Heh, just wrote the same after reading the beginning of your email ;)

Greetings,

Andres Freund

-- Andres Freund                       http://www.2ndQuadrant.com/PostgreSQL Development, 24x7 Support, Training &
Services

I am attaching the new version of the patch with support for use of sigevent
to report completion of asynch io and the new LWlock for waiters to
wait for originator to release it.

This patch is based on up-to-date git head but the asyncio design is
a bit behind the curve of recent discussions here.   Specifically,
sigevent is still optional (see README for how to configure it)
and non-originators still refer to the originator's aiocb to check the
completion code  (but not for waiting for it to complete).

All sigevent-related code is marked by
#ifdef USE_AIO_SIGEVENT
to make it easier to find.

Also although it "works" it is not functionally complete  -
search for FIXME in
src/backend/storage/buffer/buf_async.c
and has not had nearly as much testing.

________________________________________________________________________

I will try to paste earlier points and imbed comments :


Heikki wrote :

> Ok, doing the work in CHECK_FOR_INTERRUPTS sounds safe.

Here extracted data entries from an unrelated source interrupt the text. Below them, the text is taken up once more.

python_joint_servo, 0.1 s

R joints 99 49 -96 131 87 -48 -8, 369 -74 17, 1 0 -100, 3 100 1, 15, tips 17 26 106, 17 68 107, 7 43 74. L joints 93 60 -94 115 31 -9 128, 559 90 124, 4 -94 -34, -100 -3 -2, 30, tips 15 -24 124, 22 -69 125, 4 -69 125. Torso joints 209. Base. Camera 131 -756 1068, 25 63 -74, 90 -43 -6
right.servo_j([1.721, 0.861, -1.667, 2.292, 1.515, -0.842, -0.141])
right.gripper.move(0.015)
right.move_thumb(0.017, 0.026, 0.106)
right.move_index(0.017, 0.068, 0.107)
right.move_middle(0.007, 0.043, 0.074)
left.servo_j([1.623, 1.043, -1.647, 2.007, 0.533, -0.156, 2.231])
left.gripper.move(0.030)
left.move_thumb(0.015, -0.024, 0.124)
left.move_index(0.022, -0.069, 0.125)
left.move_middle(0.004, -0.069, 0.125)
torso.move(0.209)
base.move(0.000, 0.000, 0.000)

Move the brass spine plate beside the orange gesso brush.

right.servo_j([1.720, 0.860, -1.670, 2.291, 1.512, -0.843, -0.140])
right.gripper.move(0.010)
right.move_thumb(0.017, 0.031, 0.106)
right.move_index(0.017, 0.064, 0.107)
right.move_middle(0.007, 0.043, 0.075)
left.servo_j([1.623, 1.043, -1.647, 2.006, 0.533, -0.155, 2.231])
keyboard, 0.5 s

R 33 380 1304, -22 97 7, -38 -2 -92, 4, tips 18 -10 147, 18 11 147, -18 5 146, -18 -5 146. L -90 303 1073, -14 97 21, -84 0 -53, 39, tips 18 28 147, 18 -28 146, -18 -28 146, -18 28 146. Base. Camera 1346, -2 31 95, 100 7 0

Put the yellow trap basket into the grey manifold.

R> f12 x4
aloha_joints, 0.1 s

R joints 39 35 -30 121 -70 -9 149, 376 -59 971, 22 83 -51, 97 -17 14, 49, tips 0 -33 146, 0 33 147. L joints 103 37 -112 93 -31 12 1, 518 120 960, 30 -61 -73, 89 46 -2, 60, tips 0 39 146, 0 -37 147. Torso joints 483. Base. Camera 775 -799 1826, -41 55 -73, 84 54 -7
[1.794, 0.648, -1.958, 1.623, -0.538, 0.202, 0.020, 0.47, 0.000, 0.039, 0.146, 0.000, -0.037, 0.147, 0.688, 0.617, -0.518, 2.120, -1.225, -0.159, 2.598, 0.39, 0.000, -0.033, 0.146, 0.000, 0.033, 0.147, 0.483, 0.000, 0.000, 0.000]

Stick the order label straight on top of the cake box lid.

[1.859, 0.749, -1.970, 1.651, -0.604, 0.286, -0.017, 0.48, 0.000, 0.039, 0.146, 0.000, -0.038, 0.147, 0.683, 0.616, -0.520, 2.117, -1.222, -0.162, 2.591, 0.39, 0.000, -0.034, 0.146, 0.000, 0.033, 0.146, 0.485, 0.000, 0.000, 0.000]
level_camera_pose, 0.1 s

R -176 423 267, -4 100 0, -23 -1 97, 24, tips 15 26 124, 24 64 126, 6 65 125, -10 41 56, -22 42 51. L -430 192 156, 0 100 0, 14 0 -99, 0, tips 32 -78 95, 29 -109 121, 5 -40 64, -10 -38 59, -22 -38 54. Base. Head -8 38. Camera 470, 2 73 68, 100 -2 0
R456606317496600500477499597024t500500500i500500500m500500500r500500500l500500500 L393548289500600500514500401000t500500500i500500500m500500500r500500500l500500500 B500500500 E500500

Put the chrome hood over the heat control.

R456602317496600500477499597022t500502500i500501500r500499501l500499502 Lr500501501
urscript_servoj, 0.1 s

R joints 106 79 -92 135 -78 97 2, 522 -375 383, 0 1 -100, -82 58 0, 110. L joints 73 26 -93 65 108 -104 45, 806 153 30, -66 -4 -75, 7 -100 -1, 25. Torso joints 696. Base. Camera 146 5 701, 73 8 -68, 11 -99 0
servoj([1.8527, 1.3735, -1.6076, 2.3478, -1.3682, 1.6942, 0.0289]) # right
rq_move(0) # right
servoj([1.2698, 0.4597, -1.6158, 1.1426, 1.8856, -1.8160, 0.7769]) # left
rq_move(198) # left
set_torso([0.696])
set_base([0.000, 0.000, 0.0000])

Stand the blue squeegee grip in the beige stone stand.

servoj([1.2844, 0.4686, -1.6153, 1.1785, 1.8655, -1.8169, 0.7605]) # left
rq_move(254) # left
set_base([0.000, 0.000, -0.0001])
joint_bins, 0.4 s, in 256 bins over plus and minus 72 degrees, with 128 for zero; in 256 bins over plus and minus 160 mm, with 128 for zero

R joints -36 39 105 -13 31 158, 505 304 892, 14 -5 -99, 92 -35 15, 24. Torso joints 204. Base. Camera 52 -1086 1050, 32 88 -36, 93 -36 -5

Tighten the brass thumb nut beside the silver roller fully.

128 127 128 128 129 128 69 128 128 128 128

But is that fast
> enough? We have never made any hard guarantees on how often
> CHECK_FOR_INTERRUPTS() is called. In particular, if you're running 3rd
> party C code or PL code, there might be no CHECK_FOR_INTERRUPTS() calls
> for many seconds, or even more. That's a long time to hold onto a buffer
> I/O lock. I don't think that's acceptable :-(.

true but remember this case is the very infrequent one,  less than 0.2 %
 (in my benchmark).

>
>> I think you are right that the existing io_in_progress_lock LWlock in the
>> buf_header  could be used for this,  because if there is a aio in progress,
>> then that lock cannot be in use for synchronous IO.  I chose not to use it
>> because I preferred to keep the wait/post for asynch io separate,
>>   but they could both use the same LWlock.   However,   the way the LWlock
>> is acquired and released would still be a bit different because of the need
>> to have the originator release it in its mainline.
>
> It would be nice to use the same LWLock.

I think that will work.

>
> However, if releasing a regular LWLock in a signal handler is not safe,
> and cannot be made safe, perhaps we should, after all, invent a whole
> new mechanism. One that would make it safe to release the lock in a
> signal handler.

It would take rewriting lwlock.c and still be devillish hard to test -
I would prefer not.

>
 >>
>>> Well, a committable version of this patch is going to look quite
>>> different from the first version that you posted, so I don't put much
>>> weight on how long you've tested the first version.
>>
>> Yes,  I am quite willing to change it,  time permitting.
>> I take the works "committable version" as a positive sign ...
>
> BTW, sorry if I sound negative, I'm actually quite excited about this
> feature. A patch like this take a lot of work, and usually several
> rewrites, until it's ready ;-). But I'm looking forward for it.

I am grateful you spent the time to study it.    
knowing the code,  I am not surprised it made you a bit grumpy ...


________________________________________________________

discussion about what is the difference between a synchronous read
versus an asynchronous read as far as non-originator waiting on it is concerned.

I thought a bit more about this.   There are currently two differences,
one of which can easily be changed and one not so easy.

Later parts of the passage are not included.